Maida family donates additional $1.275M to innovative Rutgers Law program

Program, which is committed to serving vulnerable communities, was started in 2015

An innovative public interest program at Rutgers Law School — committed to serving vulnerable communities in the New Jersey region while providing Rutgers students with exceptional support and learning experiences — received $1,275,750 from James and Sharon Maida, the school announced Friday.

In addition, the Maidas have donated $100,000 to support the James and Sharon Maida Endowed Scholarship at Rutgers Law School.

The new gift will allow Rutgers Law School to extend the Maida Public Interest Fellowships Program for the next five years, building on the founding $1 million gift from the Maidas that established the program in 2015, and an additional bridge gift from the Maidas in 2020.

James Maida, a 1990 graduate of Rutgers Law School in Camden, is the founder and CEO of Gaming Laboratories International, headquartered in Lakewood.

The first and largest testing lab of its kind, Gaming Laboratories International specializes in the testing, certification and security of gaming, as well as consultation to gaming boards, lotteries and casino operators globally.

Sharon O’Mara Maida, a 1997 Rutgers Graduate School of Education alumna, is a pioneer in the field of orientation and mobility of blind and visually impaired children, and is nationally recognized for her work in this area. She also maintains a private practice specializing in children with visual impairments.

They are the trustees of the James and Sharon Maida Foundation Inc., which creates opportunities for young people to continue their education.

The couple said they are passionate about “paying it forward.”

“The first five years of the Maida Public Interest Fellowships Program were a pilot project,” James Maida said. “We developed an investing model to provide Rutgers Law students with a source of income, pair them with nonprofit organizations that need legal expertise and connect those partnerships with a whole litany of folks who don’t have access to legal aid and lawyers.

“The project has been wildly successful, with tens of thousands of hours given in legal aid. It’s truly heartwarming to see how Rutgers Law is helping families and individuals. Sharon and I are honored to make this new investment to extend the gift for a total of 11 years. The model we put forth really works. If I were another law school, I’d take a look at what we’re doing at Rutgers. Students no longer need to wait for third-year clinical experiences in order to seek out this type of civic duty early in their careers.”

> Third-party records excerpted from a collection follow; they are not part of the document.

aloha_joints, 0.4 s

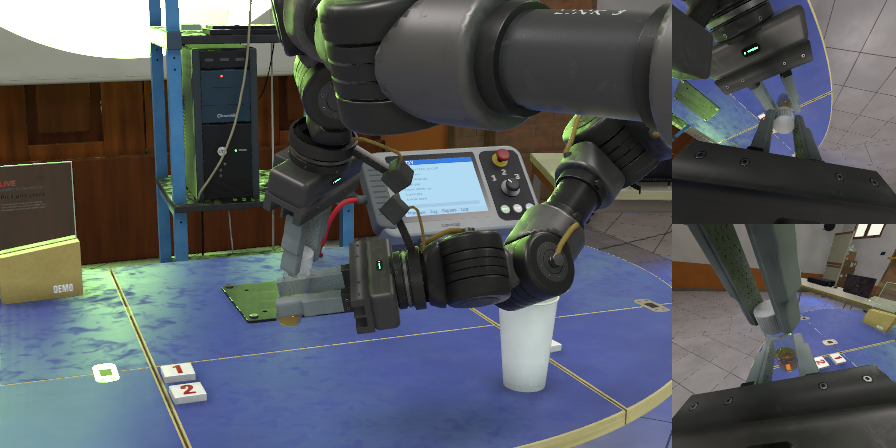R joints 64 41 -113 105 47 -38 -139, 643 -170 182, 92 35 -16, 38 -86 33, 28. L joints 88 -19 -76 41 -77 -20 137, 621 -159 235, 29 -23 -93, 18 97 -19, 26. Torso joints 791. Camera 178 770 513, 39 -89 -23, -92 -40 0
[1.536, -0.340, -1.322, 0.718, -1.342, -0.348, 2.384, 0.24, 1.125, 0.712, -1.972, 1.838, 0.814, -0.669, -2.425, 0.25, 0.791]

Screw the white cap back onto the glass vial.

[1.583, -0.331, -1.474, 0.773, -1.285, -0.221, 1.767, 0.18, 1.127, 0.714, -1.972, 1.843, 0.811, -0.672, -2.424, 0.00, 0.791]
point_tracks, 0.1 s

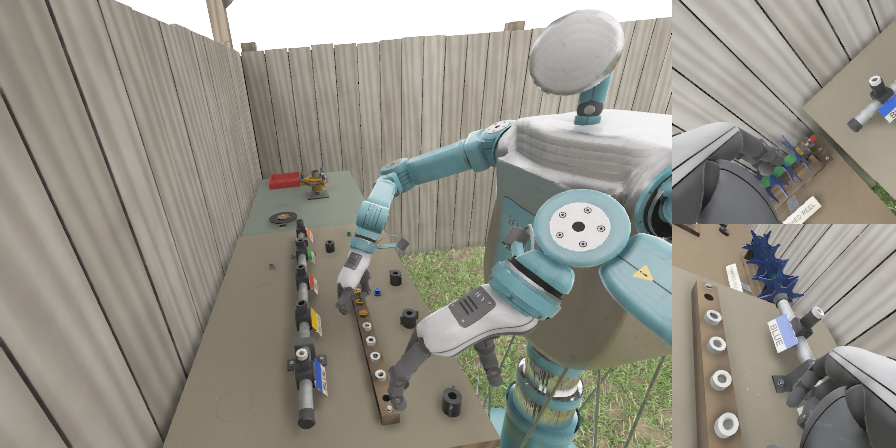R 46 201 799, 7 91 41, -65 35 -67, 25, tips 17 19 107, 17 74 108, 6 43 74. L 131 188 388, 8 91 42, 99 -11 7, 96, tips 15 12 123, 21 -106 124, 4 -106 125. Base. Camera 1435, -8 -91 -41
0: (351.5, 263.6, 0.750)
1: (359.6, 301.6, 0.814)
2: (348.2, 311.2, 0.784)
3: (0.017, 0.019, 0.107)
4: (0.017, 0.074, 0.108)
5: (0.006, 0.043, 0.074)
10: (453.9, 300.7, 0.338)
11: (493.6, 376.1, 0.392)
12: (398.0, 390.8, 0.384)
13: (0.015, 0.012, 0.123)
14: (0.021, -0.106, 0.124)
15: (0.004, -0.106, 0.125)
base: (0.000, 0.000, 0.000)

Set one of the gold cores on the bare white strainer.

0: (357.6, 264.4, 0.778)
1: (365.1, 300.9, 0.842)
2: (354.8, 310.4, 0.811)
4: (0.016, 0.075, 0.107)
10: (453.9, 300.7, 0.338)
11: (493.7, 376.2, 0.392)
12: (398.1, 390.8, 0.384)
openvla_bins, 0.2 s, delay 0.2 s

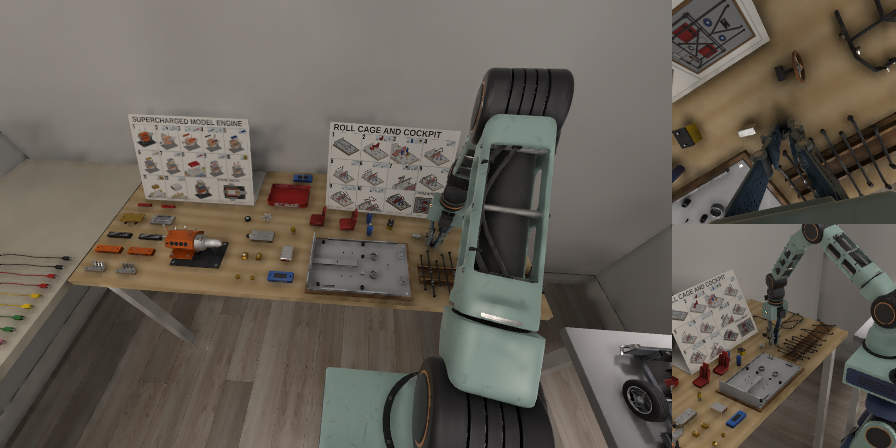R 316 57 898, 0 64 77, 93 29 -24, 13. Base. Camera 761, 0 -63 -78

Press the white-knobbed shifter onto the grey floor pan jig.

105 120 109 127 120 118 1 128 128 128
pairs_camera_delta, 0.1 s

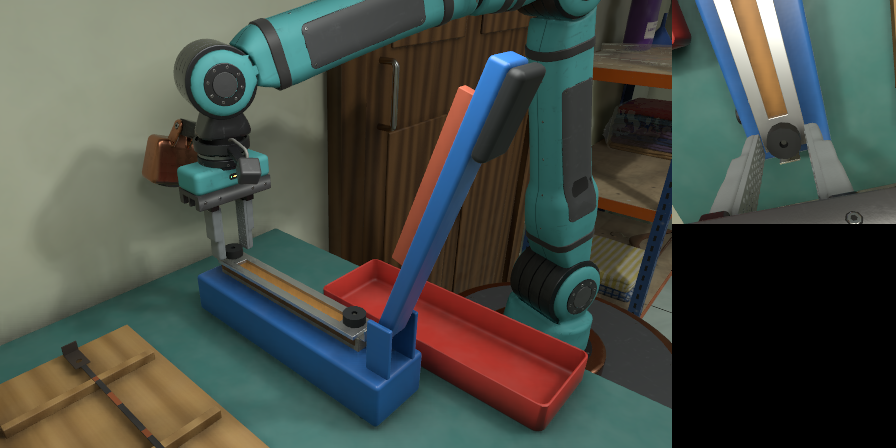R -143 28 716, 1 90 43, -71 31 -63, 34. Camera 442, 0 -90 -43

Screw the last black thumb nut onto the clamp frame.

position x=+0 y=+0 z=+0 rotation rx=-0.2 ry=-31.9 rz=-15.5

This new gift will continue to benefit Rutgers students and the community through the Maida Public Interest Summer Fellowships, which pay up to 40 students each year to work for public interest legal organizations in positions that are normally unpaid, imparting valuable professional experience to the students while advancing the public good. Additionally, the Maida Post-Graduate Public Interest Fellowship funds the full-time salary of a selected fellow working in the public interest. These extraordinary funding opportunities help attract a cohort of high-achieving prospective law students with a demonstrated commitment to social change.

Since its inception in 2015, the program has funded 195 Rutgers Law student summer fellowships, allowing students to provide 73,800 hours of service to communities in need through the James and Sharon Maida Summer Public Interest Fellowship. The Maida Post-Graduate Fellowship has allowed six new graduates to deliver 12,000 hours of service.

Since its launch, the Maida program at Rutgers Law School has provided 85,800 hours of pro bono legal service that otherwise might have cost nearly $13 million. More than 50% of the Rutgers Law students participating in the Maida program have been placed with New Jersey organizations, with close to 30% in Pennsylvania, 10% in New York, and 10% in California, Washington, D.C., and other locations.

“Many people talk about ‘paying it forward,’ but it is both humbling and empowering to meet individuals like James and Sharon Maida, who choose action over words,” Kimberly Mutcherson, co-dean of Rutgers Law School in Camden, said.

“This gift is literally making the law school a better place and gives us an opportunity to help our students and graduates build careers that use the law for the purpose of achieving justice. The impact of the Maidas’ visionary gift will reverberate for decades, if not generations. Their support is providing vulnerable communities with legal assistance that is especially important as people cope with the economic and health impacts of the pandemic.

“The Maida gift has helped to establish Rutgers Law School as a national destination for students with a deep commitment to public interest work. Thanks to Sharon and James, we will continue to provide those students with financial support and impactful learning opportunities at both of our locations in Camden and Newark.”